Temple Grandin

Temple Grandin: 'Libraries are just a lifeline for parents with autistic kids'

"Libraries are just a lifeline for parents with autistic kids."

Well, I always love books as a child. I remember reading "TheWizard of Oz" as a child, "Black Beauty." And one of my favorite books when I was really young was a book about  famous inventors. It was a children's book aimed at about third grade that had pictures of all the famous inventors like  Thomas Edison and the inventor of the sewing machine and a whole lot of other inventors.

My mother really worked on fostering reading. She read to us, both my sister and I, when we were little kids and books were always a really important thing in our house.

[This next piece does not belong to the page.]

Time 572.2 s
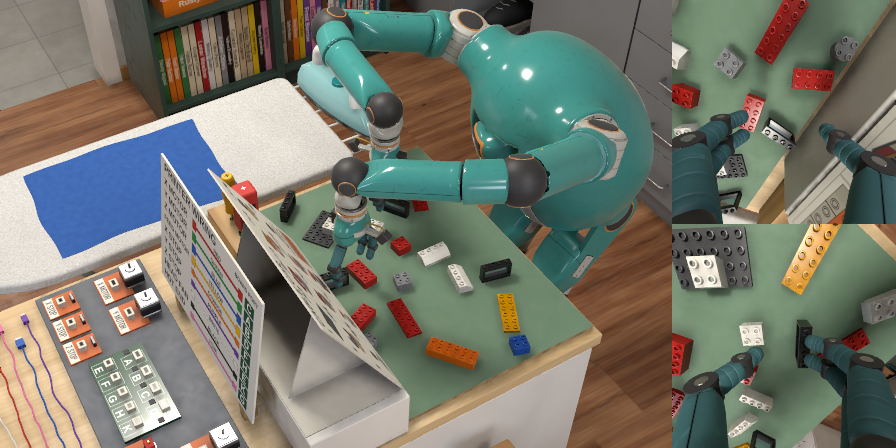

Well, I'm probably doing most of my academic research now on the Internet, but I talk to lots and lots of parents of children with autism and for many of our low-income parents, the library is the only way they can get books. They cannot afford a fifteen dollar paperback. They have to wait for it to come into the library and for many people all around the whole country it's the only way they can get information. They can't afford Internet access.

And in low-income areas, that's where libraries are just a lifeline for parents with autistic kids and just all kinds of people. Well, I think school libraries are important.  We've got to get kids interested in reading. I was rather disturbed to read that fewer young adults today are reading books just for pleasure and when they were asked, you know, what's the last book you read for pleasure they mentioned "Harry Potter," which I think is absolutely great for getting kids interested in books, but they hadn't been reading any other books for pleasure since they had read "Harry Potter" as a young child and I've always enjoyed reading.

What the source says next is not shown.